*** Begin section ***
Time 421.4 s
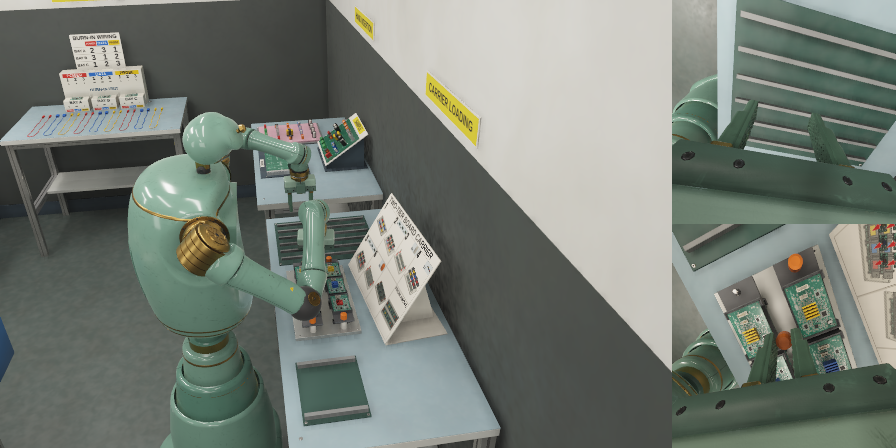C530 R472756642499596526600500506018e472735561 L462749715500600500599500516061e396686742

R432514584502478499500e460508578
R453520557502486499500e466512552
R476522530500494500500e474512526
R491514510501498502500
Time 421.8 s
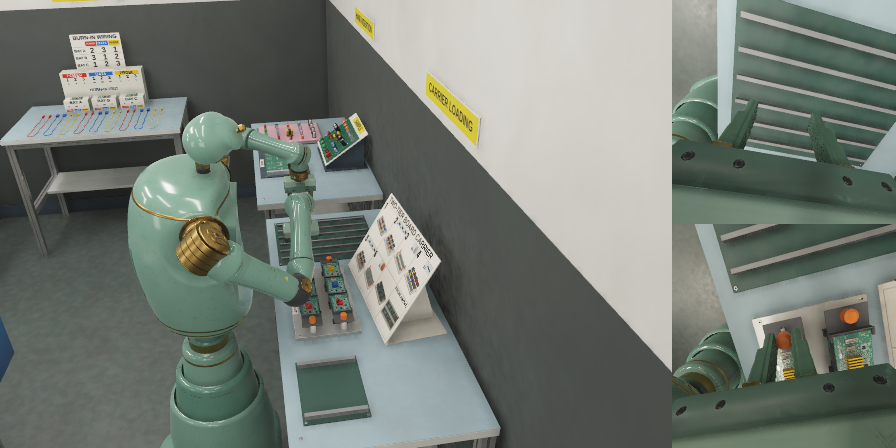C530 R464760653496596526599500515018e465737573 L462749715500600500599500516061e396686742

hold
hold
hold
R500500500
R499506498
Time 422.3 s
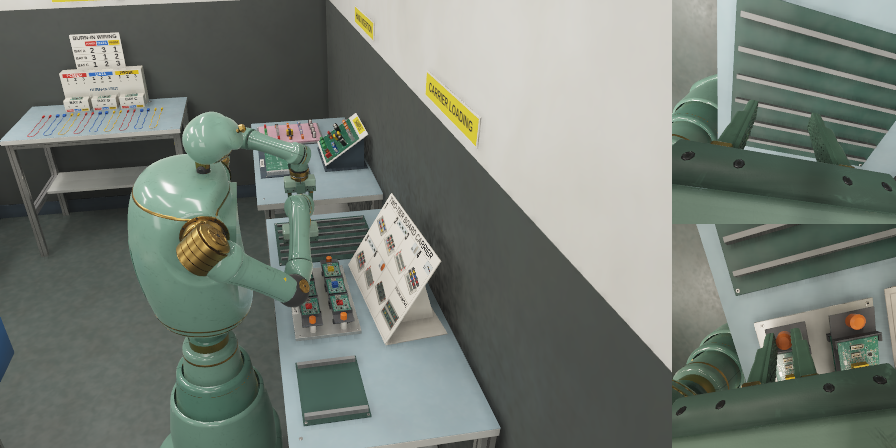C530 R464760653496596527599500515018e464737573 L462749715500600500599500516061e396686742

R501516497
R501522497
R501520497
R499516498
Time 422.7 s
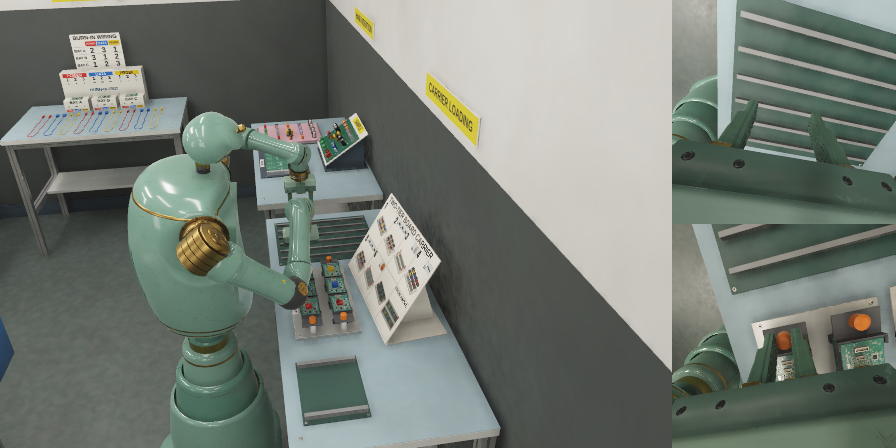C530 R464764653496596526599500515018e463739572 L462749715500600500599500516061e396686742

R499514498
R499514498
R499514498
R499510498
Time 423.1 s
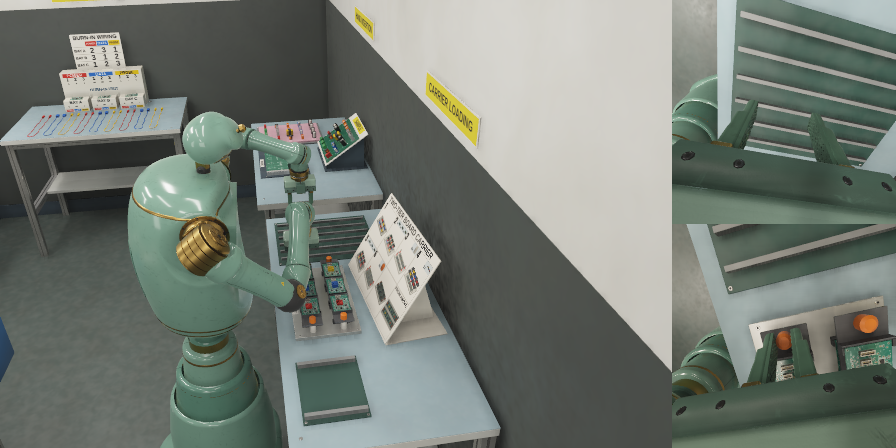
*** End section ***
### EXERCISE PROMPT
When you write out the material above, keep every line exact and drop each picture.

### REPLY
Time 421.4 s
C530 R472756642499596526600500506018e472735561 L462749715500600500599500516061e396686742

R432514584502478499500e460508578
R453520557502486499500e466512552
R476522530500494500500e474512526
R491514510501498502500
Time 421.8 s
C530 R464760653496596526599500515018e465737573 L462749715500600500599500516061e396686742

hold
hold
hold
R500500500
R499506498
Time 422.3 s
C530 R464760653496596527599500515018e464737573 L462749715500600500599500516061e396686742

R501516497
R501522497
R501520497
R499516498
Time 422.7 s
C530 R464764653496596526599500515018e463739572 L462749715500600500599500516061e396686742

R499514498
R499514498
R499514498
R499510498
Time 423.1 s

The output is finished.